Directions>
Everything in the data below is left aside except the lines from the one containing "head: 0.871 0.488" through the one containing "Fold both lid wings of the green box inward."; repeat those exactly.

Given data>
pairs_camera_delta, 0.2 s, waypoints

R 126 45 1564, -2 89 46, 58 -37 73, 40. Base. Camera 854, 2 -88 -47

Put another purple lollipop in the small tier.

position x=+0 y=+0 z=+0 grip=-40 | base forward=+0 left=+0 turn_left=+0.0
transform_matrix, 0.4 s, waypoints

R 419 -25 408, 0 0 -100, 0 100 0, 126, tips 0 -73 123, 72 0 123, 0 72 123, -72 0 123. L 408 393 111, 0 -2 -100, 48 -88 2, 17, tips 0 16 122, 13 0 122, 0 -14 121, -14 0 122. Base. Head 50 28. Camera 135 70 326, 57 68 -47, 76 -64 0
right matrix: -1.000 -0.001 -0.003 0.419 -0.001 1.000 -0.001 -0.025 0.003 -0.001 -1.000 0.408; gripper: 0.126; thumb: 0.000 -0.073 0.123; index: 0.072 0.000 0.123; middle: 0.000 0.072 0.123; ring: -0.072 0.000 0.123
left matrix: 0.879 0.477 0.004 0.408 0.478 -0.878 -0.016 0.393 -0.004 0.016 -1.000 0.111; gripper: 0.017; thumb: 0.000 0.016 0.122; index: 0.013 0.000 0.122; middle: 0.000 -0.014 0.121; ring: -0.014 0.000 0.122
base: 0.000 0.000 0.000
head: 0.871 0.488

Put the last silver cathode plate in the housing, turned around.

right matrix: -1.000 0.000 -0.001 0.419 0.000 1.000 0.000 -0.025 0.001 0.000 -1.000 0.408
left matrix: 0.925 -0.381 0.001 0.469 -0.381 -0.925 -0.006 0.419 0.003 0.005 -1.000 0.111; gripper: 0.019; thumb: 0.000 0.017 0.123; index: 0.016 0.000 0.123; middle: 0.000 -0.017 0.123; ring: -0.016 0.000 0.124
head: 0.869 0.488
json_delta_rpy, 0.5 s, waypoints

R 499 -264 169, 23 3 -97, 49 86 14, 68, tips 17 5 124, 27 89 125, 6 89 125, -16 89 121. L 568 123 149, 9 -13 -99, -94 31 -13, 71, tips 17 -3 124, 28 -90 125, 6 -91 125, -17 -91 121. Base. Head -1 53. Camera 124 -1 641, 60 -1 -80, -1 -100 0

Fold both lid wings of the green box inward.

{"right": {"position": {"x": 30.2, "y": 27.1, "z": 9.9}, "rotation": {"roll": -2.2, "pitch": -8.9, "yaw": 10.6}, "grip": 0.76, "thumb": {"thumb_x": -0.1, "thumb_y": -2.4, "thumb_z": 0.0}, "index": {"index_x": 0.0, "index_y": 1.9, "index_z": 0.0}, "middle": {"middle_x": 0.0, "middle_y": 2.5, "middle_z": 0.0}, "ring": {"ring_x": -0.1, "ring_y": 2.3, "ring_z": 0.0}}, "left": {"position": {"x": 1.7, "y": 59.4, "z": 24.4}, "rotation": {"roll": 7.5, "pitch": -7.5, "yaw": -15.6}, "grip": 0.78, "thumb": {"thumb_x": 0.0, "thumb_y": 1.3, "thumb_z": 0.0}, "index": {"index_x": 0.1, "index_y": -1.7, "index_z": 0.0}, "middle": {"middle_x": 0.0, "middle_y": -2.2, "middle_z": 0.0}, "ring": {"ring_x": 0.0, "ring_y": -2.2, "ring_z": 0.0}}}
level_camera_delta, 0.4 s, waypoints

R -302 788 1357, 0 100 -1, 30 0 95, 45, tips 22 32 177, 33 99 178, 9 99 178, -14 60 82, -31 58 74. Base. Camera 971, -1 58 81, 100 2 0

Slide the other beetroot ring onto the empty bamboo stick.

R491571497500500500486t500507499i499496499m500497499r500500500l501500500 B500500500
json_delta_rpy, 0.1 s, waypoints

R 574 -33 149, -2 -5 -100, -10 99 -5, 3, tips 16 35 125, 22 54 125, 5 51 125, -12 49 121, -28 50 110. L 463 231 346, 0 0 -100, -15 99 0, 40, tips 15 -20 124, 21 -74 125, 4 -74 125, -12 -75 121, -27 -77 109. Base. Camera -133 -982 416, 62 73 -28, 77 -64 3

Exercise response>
head: 0.871 0.488

Put the last silver cathode plate in the housing, turned around.

right matrix: -1.000 0.000 -0.001 0.419 0.000 1.000 0.000 -0.025 0.001 0.000 -1.000 0.408
left matrix: 0.925 -0.381 0.001 0.469 -0.381 -0.925 -0.006 0.419 0.003 0.005 -1.000 0.111; gripper: 0.019; thumb: 0.000 0.017 0.123; index: 0.016 0.000 0.123; middle: 0.000 -0.017 0.123; ring: -0.016 0.000 0.124
head: 0.869 0.488
json_delta_rpy, 0.5 s, waypoints

R 499 -264 169, 23 3 -97, 49 86 14, 68, tips 17 5 124, 27 89 125, 6 89 125, -16 89 121. L 568 123 149, 9 -13 -99, -94 31 -13, 71, tips 17 -3 124, 28 -90 125, 6 -91 125, -17 -91 121. Base. Head -1 53. Camera 124 -1 641, 60 -1 -80, -1 -100 0

Fold both lid wings of the green box inward.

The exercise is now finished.